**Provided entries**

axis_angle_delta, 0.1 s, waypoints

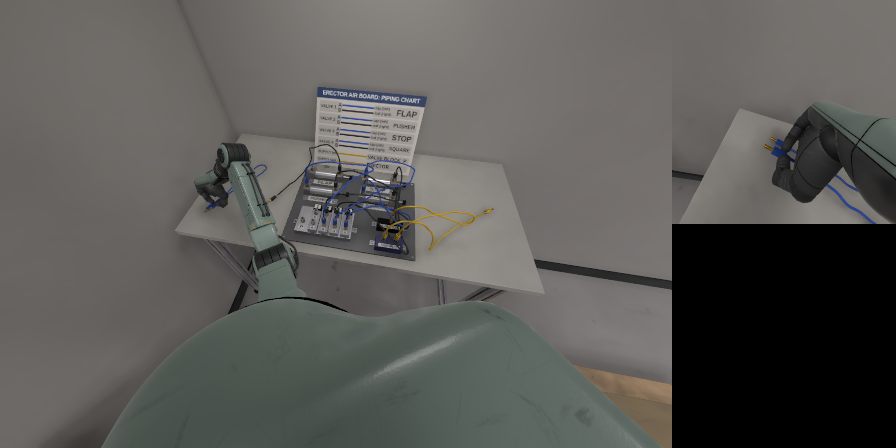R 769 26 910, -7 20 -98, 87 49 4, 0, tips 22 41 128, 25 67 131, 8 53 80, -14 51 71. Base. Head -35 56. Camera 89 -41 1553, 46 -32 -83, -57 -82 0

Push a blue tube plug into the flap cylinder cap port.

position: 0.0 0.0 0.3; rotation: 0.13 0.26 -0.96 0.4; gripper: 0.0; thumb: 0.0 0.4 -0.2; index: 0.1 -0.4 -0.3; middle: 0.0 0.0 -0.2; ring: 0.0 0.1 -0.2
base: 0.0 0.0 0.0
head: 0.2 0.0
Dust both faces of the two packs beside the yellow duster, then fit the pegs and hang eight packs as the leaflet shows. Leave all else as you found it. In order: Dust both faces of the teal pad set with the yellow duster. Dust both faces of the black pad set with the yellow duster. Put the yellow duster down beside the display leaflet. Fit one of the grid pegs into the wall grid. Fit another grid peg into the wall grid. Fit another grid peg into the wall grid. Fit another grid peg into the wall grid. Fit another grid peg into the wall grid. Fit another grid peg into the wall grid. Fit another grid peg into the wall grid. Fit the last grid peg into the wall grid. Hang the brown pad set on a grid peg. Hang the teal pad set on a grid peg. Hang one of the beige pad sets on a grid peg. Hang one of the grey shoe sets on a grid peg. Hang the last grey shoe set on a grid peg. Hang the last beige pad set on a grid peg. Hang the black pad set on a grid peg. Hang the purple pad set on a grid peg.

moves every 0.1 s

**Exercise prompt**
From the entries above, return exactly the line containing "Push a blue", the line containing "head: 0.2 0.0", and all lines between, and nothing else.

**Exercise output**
Push a blue tube plug into the flap cylinder cap port.

position: 0.0 0.0 0.3; rotation: 0.13 0.26 -0.96 0.4; gripper: 0.0; thumb: 0.0 0.4 -0.2; index: 0.1 -0.4 -0.3; middle: 0.0 0.0 -0.2; ring: 0.0 0.1 -0.2
base: 0.0 0.0 0.0
head: 0.2 0.0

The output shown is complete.